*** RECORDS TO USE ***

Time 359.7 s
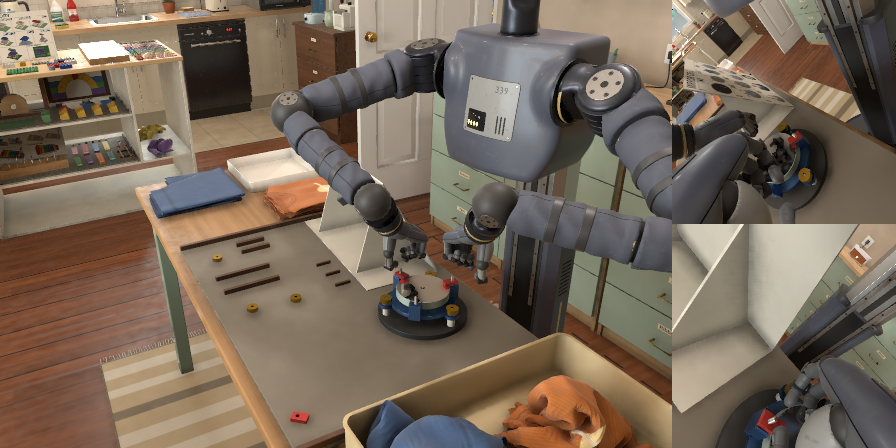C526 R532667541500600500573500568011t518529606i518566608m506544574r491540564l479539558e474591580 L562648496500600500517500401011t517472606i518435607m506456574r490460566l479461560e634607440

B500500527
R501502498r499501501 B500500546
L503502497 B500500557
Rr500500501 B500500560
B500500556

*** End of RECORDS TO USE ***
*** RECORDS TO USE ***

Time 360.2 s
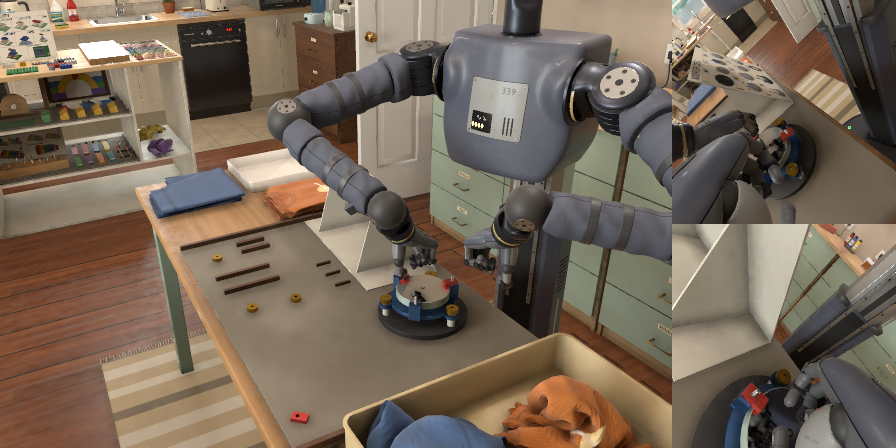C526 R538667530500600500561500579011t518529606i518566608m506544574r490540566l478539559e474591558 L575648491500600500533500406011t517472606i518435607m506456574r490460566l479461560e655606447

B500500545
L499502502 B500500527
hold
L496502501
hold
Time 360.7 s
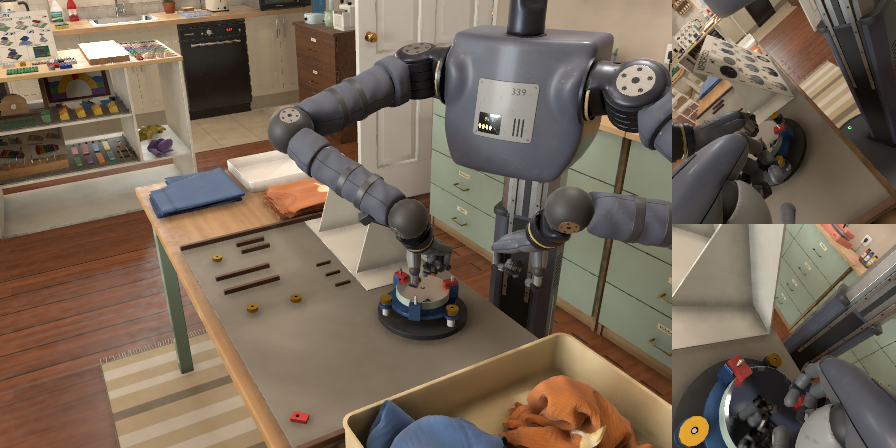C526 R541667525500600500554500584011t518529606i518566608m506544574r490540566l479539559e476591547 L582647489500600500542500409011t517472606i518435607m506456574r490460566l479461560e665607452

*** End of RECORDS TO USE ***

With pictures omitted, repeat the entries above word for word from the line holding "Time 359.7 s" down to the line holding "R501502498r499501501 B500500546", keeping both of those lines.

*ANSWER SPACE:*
Time 359.7 s
C526 R532667541500600500573500568011t518529606i518566608m506544574r491540564l479539558e474591580 L562648496500600500517500401011t517472606i518435607m506456574r490460566l479461560e634607440

B500500527
R501502498r499501501 B500500546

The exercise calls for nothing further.